Although gardening is hard work, it is also healthful and social. Since
nature knows no waste, we will become very efficient and go with the
flows to minimize work and disruption to the land and waters that must
be restored to health. So when food forests start to bear fruit and
nuts, as well as coppicing for firewood and basket materials, for
example, we will work less and have time again for our songs, stories
and dances that all our ancestors' cultures indulged in religiously.

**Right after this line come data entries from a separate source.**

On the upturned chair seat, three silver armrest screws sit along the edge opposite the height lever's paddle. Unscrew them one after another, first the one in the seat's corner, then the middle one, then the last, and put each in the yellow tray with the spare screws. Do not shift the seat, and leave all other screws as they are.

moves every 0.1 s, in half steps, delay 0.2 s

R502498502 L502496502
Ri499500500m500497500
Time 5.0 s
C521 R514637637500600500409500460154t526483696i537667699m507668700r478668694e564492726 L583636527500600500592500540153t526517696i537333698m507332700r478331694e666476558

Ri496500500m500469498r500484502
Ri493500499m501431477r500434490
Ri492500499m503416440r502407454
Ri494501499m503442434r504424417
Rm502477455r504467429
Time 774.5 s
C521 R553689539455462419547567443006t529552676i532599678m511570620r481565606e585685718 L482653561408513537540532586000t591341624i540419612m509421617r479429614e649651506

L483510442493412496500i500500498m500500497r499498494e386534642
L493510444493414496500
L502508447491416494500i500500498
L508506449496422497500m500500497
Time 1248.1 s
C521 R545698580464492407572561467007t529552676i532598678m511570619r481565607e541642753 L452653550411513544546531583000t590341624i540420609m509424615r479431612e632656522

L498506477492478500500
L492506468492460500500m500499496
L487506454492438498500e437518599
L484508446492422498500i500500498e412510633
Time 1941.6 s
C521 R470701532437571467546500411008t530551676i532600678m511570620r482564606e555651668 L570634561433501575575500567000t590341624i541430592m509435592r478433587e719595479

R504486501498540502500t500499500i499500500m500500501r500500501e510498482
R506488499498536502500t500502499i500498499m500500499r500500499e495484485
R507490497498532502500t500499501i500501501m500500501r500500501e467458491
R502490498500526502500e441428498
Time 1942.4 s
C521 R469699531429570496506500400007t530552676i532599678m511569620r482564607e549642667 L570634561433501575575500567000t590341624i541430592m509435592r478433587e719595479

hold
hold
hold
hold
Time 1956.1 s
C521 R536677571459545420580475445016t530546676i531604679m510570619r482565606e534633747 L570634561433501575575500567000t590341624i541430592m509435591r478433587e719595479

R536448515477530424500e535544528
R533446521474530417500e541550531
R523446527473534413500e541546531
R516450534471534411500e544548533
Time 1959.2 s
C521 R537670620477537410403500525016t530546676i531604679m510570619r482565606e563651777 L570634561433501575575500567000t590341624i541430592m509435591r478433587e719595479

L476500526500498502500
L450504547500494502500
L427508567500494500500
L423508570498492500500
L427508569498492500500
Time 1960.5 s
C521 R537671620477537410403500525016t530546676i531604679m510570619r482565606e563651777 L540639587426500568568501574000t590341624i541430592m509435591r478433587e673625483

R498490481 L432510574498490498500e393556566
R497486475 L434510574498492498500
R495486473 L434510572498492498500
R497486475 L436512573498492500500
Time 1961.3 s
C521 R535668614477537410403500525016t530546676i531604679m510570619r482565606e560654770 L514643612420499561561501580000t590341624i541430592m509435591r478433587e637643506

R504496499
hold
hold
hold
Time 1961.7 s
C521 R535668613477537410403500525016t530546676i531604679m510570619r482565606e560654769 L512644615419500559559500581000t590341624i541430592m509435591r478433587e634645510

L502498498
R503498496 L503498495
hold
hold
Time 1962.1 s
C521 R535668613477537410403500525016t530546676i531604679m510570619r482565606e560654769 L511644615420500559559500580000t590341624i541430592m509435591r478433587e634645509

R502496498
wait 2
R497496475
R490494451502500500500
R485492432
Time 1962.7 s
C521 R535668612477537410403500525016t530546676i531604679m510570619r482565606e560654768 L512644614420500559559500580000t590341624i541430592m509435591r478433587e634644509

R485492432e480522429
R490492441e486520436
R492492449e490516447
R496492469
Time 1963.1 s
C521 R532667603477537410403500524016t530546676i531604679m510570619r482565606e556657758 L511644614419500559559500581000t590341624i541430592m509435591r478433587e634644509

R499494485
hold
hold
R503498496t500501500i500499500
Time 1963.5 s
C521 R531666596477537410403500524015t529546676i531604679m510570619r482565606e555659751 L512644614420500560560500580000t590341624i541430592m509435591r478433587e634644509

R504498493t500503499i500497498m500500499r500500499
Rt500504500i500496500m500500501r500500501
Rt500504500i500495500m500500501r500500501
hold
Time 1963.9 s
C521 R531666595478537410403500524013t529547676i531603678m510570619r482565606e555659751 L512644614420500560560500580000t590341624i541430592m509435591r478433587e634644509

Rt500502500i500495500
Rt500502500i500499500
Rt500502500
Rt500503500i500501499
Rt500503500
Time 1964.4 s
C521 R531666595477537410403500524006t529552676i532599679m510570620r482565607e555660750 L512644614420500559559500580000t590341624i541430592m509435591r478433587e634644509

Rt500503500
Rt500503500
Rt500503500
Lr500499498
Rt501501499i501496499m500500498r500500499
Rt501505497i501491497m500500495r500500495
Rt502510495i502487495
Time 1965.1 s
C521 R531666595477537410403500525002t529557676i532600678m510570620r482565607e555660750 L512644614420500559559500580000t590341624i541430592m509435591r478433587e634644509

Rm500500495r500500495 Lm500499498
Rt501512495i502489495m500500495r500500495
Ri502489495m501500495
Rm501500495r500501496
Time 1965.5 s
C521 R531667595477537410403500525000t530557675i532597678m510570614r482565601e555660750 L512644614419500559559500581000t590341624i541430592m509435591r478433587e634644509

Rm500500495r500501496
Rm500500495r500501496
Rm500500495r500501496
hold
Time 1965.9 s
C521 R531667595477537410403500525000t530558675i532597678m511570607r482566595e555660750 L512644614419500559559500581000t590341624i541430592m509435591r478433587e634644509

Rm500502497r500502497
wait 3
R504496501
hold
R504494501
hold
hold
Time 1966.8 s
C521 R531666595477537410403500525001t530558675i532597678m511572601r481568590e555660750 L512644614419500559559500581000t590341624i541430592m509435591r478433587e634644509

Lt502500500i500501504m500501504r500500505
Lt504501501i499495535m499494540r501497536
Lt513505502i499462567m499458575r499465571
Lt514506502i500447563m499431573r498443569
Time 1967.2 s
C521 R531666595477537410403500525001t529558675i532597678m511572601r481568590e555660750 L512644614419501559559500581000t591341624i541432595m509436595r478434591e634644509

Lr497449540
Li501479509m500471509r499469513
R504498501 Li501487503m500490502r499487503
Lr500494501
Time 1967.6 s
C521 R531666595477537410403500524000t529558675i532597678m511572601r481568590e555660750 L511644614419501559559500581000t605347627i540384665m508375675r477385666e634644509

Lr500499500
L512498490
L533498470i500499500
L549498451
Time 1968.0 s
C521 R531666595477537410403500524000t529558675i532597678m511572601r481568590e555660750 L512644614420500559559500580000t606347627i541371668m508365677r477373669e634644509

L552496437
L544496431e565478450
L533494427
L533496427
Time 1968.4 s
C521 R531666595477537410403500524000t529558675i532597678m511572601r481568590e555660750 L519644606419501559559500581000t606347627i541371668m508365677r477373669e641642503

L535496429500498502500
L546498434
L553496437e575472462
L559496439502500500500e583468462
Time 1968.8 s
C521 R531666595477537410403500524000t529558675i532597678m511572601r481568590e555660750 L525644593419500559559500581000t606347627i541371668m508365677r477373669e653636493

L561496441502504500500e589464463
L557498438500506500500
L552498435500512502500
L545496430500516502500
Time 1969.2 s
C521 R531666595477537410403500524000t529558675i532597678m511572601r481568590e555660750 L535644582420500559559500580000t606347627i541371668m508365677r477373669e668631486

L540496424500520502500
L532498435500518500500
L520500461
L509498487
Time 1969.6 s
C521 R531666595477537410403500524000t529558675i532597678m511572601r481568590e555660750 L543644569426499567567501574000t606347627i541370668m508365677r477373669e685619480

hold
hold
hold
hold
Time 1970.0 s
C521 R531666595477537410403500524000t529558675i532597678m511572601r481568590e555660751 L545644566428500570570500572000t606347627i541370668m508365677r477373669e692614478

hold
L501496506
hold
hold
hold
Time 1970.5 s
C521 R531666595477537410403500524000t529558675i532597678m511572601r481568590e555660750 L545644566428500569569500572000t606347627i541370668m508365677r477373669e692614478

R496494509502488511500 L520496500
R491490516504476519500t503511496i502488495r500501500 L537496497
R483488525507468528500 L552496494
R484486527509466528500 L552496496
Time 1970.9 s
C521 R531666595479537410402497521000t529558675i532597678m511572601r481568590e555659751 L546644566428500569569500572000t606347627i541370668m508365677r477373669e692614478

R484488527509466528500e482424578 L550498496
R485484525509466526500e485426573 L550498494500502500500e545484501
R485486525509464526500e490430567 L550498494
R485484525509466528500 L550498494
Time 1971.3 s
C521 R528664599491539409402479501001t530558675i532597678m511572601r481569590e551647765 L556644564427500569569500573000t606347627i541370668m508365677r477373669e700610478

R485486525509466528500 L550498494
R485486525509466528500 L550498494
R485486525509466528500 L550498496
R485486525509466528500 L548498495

Let's not skip the part about coping with toxic soils, the task of
depaving, and the need to gather and hunt. These activities are
unavoidable and done under duress in our transition. But those
participating will be shown appreciation by those occupied by cooking,
sewing, child rearing, making musical instruments, or acting as
counselors or teachers. But keep picturing more time for these real
things, including loving and family cohesion, when we are no longer
working for abstract capitalist entities and doing the debilitating
commutes. Above all, a relationship with nature will keep us together to
overcome adversity.

The future culture of sustainability will be more sane and liberating
than modern living - for those who survive the collapsing house of toxic
cards. The sooner we get started in dismantling the present failed
system, and be our own leaders, the more of us and our fellow species
will survive to continue what might still be the endless dance of
evolution. The answers are here today, but must be sought out. In time,
however, they will become obvious and spread quickly as people try to
adapt to the loss of Big Brother the Boss Man of The Machine. Good
riddance, and hello tomorrow's new age.

You may say I'm a dreamer, but as one of the former Beatles sang, I'm
not the only one. Give peace a chance. It's getting better all the time.